Supreme Security Scanner is an absolutely free and open-source project. For issues and feature requests, please visit our GitHub repository: Supreme on GitHub.
Overview
Supreme is an advanced, all-in-one security scanner for Visual Studio Code. It detects vulnerabilities in dependencies, misconfigurations, and exposed secrets in your code.
Features
Deep Scan: Checks for CVEs, Misconfigurations, and Secrets.
CLI Tool: Automated scanning for CI/CD pipelines (supreme scan --ci).
Offline Mode: Fully functional offline scanning with cached database.
Interactive Dashboard: View security score and critical stats.
Scan History: Review past scan results and track improvements.
Glassmorphism Reports: Beautiful, detailed HTML reports with code snippets.
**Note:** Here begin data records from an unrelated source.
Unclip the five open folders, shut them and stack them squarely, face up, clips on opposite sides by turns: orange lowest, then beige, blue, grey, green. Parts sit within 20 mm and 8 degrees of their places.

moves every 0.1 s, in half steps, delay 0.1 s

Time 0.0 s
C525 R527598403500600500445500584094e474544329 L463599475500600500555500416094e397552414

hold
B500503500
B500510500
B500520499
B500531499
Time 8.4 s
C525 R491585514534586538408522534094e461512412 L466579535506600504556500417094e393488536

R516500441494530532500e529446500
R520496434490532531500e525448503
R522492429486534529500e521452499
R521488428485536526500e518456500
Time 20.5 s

Zero Configuration: Auto-installs necessary engines.
Cancellable Operations: Stop scans or downloads at any time.
Clean Uninstall: All history is removed when you uninstall the extension.
Threat Intelligence: Powered by a combination of aggregated open-source intelligence (OSINT) and our own proprietary threat findings for maximum coverage.
Usage
VS Code Extension
Open the Supreme sidebar.
Click the large Start Scan button on the dashboard.
View results in the list below or open the full HTML report.
Export reports to JSON for your team.
Use the Stop button to cancel ongoing scans or downloads.
Update Database: Click the update button to refresh vulnerability data.
Requirements
Python 3.10+ and pip must be installed and available in your system PATH.
Internet connection (initial setup only, to download engine and DB).